Fuck if he wasn’t relieved that McAllister had gotten away again. She was his only job at the moment. She was the key to his staying free and living out the rest of his life fat and happy and dandling grandkids on his knee in his old age. The kid would have raped her — probably worse. Rab knew he would only have control over her treatment as long as he was aboard the Ares, and even then, he had to sleep sometime. Then there was Fallon senior’s displeasure at having his prize possession escape from under his nose. He wasn’t entirely sure Daddy would mind if Sonny-boy had a go with his toy before he dropped her back into the lion’s den. And none of that was his concern, he reminded himself. Still it didn’t set well thinking of her abused like that. She was a good pilot, a good person as far as he could tell and here he was hunting her down like some animal on a game reserve. Fuck! He wondered who the monster really was.

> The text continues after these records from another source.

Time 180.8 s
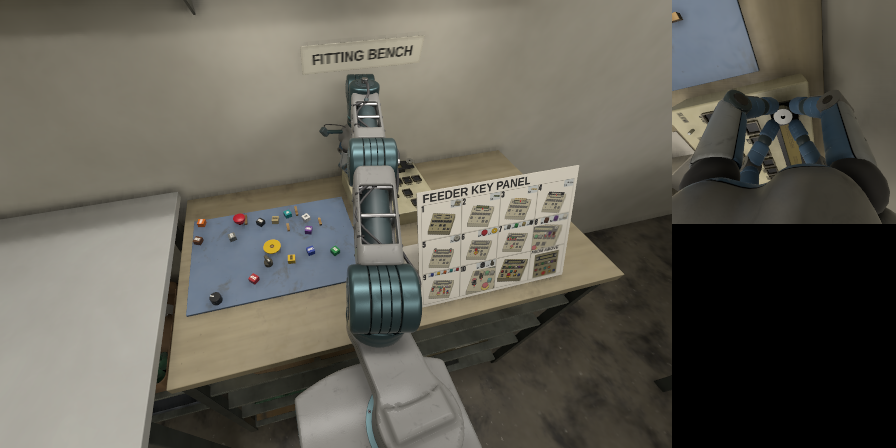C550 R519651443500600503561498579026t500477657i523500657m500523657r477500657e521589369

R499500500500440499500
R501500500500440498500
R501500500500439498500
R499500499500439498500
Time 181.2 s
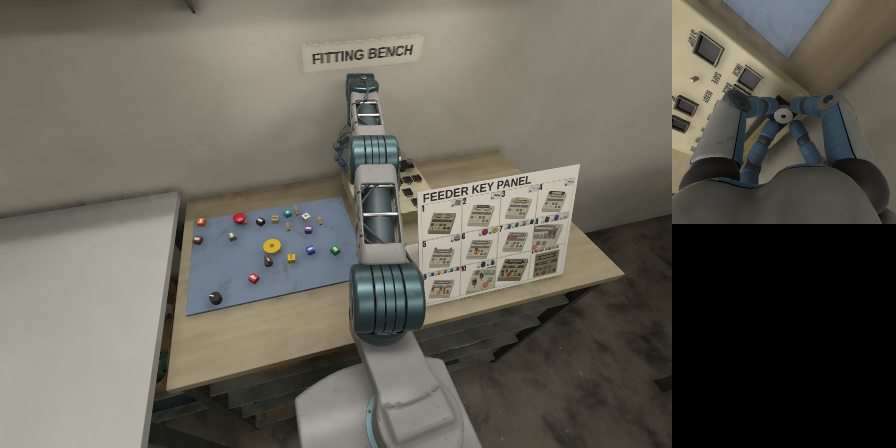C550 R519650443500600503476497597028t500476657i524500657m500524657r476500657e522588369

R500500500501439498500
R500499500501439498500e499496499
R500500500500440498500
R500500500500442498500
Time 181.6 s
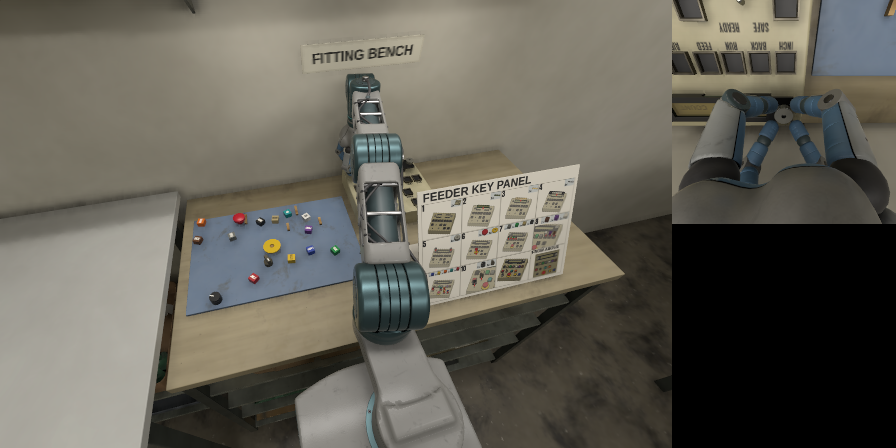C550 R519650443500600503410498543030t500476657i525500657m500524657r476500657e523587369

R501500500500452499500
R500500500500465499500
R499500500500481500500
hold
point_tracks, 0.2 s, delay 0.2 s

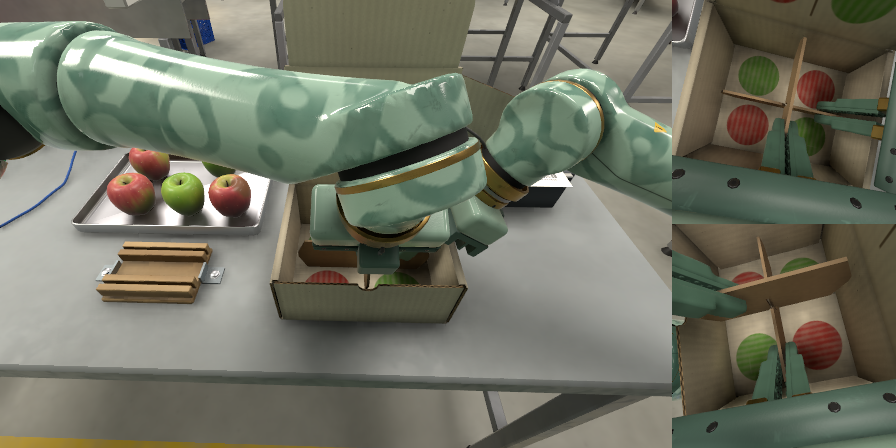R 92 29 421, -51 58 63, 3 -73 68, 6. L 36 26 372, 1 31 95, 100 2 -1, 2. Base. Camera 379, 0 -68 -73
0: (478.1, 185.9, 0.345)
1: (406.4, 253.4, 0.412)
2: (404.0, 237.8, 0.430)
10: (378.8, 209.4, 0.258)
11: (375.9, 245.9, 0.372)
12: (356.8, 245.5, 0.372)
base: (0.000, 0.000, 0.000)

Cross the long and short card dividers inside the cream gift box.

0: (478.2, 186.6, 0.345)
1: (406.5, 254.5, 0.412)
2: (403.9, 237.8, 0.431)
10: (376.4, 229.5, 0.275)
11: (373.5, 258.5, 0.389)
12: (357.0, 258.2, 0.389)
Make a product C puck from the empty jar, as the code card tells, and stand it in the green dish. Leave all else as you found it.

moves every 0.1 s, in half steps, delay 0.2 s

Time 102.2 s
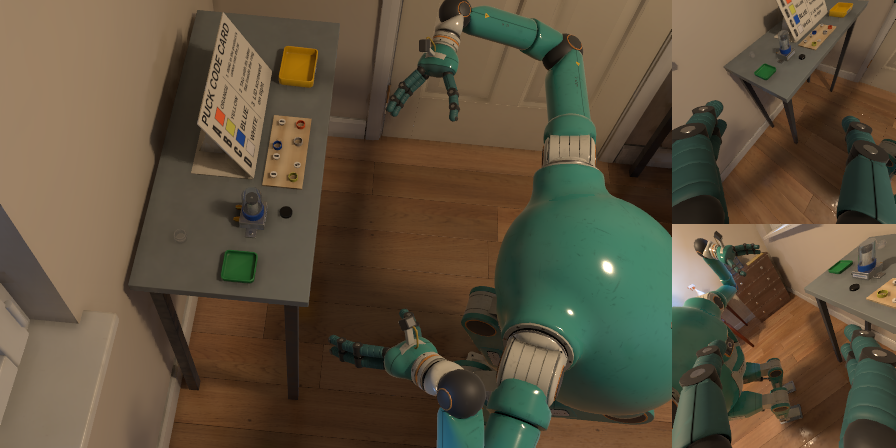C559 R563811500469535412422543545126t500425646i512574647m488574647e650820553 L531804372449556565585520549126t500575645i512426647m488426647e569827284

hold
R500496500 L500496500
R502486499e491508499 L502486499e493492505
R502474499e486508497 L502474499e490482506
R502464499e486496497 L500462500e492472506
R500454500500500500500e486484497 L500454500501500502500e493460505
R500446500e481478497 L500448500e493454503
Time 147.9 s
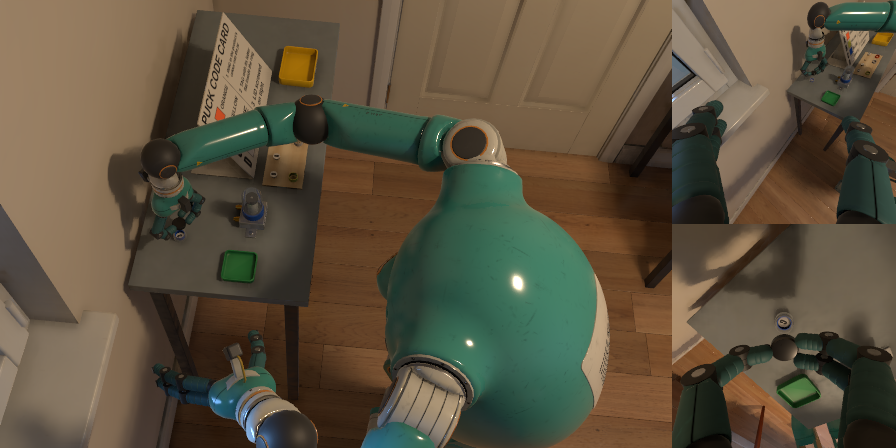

“You know, you’re right about that mol-tran,” the kid said, bringing his focus back to the present. “That sort of thing isn’t even possible, and it sure as fuck can’t be done by a cloaked ship. Hell a decent cloaking device is even harder to come by than a mol-tran that can ‘trann humanoids. I’ve been trying to get both for the Ares for years now, and even with my name, and me throwing around credits like it’s Vaticana Christmas. I did finally get my hands on a mol-tran that would do the job and not scramble my brain,” he leaned forward and gave Rab a confidential chuckle. “Jakes and Ribbons, I’m not too sure about though.”
“Not too sure about you either, buck,” Rab said, and the kid only shrugged.
“I’m a Fallon, I reckon the slop in my brain is a pre-existing condition.” He looked down into his empty electrolyte glass. “Mol-tran is one thing, but a cloaking device more than only partially effective, well that just flat out doesn’t exist.”
And then it hit Rab like a ton of triax ore. “It does exist though, or at least it did.”
“Shit!” Fallon made the word long and drawn out, followed by a flinch as the auto-doc engaged the bone-knit. “On the SNTs it did – both mol-tran and a sophisticated cloaking device far better than any technology we have now. They were possible because the ships were biotech. Fuck me! Surely you don’t think the Fury’s an SNT? You said according to Gruber the ship was barely space worthy.
“You ever hear of hiding in plain sight? If the SNTs were capable of cloaking, couldn’t they change their appearance too? Think about it? The Authority Hunters were all over that abandon space station where Blake led them. He had it all set up. There was no escape for them. The bastard’s not about to sacrifice his skin to an Authority shackle, and all the better if a little snitching got him some serious profit on top. Goddman Polyphemians. You can’t trust any of them. But never mind that. We know for a fact that the Fury was there. The hunters caught the transmissions between the two ships just before Blake jumped. Blake saw it, gave coordinates too exact to make up. The hunters combed that station with every scanner the Authority has. If they can’t find it with all of their tech, it can’t be found. And yet there was nothing. Nada. Their conclusion was that there must have been an escape route Blake didn’t know about. But what if the Fury was there all along, just hiding in plain sight?”
“Shiiit!” Junior said again. The auto-doc gave a warning for him to sit still. “If we’re right, then the Fury is not just an SNT, the Fury is SNT1. Only SNT1 has the capability to change the appearance of its outer structure quick and easy-like. The others could do it, but they had to evolve to it. SNT1was actually born, created from a humanoid embryo. It could manipulate molecules into anything it wanted. Only SNT1 could look like a bucket of bolts and fly like a goddamned angel.”